One issue that often arises in a multicore environment can be put like this: Can one processor handle the GUI, another handle the database, and the other two handle the realtime functions?

The answer is: Yes, absolutely.

This is done through the magic of thread affinity, the ability to associate certain programs (or even threads within programs) with a particular processor or processors.

Thread affinity works like this. When a thread starts up, its affinity mask (or runmask) is set to allow it to run on all processors. This implies that there's no inheritance of the thread affinity mask, so it's up to the thread to use ThreadCtl() with the _NTO_TCTL_RUNMASK control flag to set its runmask:

if (ThreadCtl( _NTO_TCTL_RUNMASK, (void *)my_runmask) == -1) {
    /* An error occurred. */
}

The runmask is simply a bitmap; each bit position indicates a particular processor. For example, the runmask 0x05 (binary 00000101) allows the thread to run on processors 0 (the 0x01 bit) and 2 (the 0x04 bit).

If you use _NTO_TCTL_RUNMASK, the runmask is limited to the size of an int (currently 32 bits). Threads created by the calling thread don't inherit the specified runmask.

If you want to support more processors than fit in an int, or you want to set the inherit mask, you need to use the _NTO_TCTL_RUNMASK_GET_AND_SET_INHERIT command described below.

The <sys/neutrino.h> file defines some macros that you can use to work with a runmask:

RMSK_SET(cpu, p)
Set the bit for cpu in the mask pointed to by p.
RMSK_CLR(cpu, p)
Clear the bit for cpu in the mask pointed to by p.
RMSK_ISSET(cpu, p)
Determine if the bit for cpu is set in the mask pointed to by p.

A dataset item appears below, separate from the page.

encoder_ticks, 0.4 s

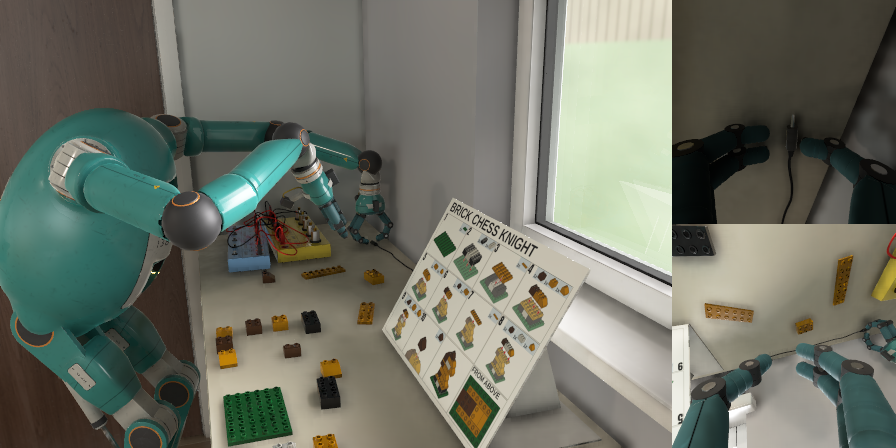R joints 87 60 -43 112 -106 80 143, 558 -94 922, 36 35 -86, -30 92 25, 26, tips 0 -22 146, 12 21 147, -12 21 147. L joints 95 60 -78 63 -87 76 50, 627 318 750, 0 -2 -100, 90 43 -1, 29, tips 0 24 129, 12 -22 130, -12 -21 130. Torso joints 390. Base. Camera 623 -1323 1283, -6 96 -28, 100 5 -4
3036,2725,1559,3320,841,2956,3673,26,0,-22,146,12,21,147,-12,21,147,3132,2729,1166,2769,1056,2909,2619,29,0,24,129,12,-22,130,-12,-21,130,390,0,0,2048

The CPUs are numbered from 0. These macros work with runmasks of any length.

Bound multiprocessing (BMP) is a variation on SMP that lets you specify which processors a process or thread and its children can run on. To specify this, you use an inherit mask.

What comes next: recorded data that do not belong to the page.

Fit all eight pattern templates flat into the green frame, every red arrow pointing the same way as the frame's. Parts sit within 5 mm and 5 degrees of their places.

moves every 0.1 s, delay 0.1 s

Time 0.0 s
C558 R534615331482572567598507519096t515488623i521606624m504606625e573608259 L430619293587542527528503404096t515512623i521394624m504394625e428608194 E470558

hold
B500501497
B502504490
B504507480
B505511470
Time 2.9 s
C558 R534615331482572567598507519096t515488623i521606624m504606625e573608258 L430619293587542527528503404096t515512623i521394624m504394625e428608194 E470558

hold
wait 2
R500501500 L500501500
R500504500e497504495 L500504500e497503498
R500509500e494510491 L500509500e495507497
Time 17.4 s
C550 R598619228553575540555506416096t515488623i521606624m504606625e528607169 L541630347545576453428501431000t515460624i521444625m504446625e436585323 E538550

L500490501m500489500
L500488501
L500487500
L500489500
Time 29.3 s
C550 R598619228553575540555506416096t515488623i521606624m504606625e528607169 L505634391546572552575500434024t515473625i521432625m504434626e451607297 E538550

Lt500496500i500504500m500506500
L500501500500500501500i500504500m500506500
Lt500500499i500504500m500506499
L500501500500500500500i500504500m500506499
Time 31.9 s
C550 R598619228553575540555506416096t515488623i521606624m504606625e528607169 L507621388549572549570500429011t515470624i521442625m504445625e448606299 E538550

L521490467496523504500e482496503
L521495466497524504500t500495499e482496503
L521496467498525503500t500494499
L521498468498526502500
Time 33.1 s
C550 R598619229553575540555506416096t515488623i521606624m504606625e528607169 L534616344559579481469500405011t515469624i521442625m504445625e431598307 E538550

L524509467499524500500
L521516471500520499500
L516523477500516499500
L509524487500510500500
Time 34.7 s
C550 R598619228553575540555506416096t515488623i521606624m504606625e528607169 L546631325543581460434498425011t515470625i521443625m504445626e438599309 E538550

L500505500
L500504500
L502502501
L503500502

To set a thread's inherit mask, you use ThreadCtl() with the _NTO_TCTL_RUNMASK_GET_AND_SET_INHERIT control flag. Conceptually, the structure that you pass with this command is as follows:

struct _thread_runmask {
    int size;
    unsigned runmask[size];
    unsigned inherit_mask[size];
};

If you set the runmask member to a nonzero value, ThreadCtl() sets the runmask of the calling thread to the specified value. If you set the runmask member to zero, the runmask of the calling thread isn't altered.

If you set the inherit_mask member to a nonzero value, ThreadCtl() sets the calling thread's inheritance mask to the specified value(s); if the calling thread creates any children by calling pthread_create(), fork(), spawn(), vfork(), and exec(), the children inherit this mask. If you set the inherit_mask member to zero, the calling thread's inheritance mask isn't changed.

If you look at the definition of _thread_runmask in <sys/neutrino.h>, you see that it's actually declared like this:

struct _thread_runmask {
    int         size;
/*  unsigned    runmask[size];      */
/*  unsigned    inherit_mask[size]; */
};

This is because the number of elements in the runmask and inherit_mask arrays depends on the number of processors in your multicore system. You can use the RMSK_SIZE() macro to determine how many unsigned integers you need for the masks; pass the number of CPUs (found in the system page) to this macro.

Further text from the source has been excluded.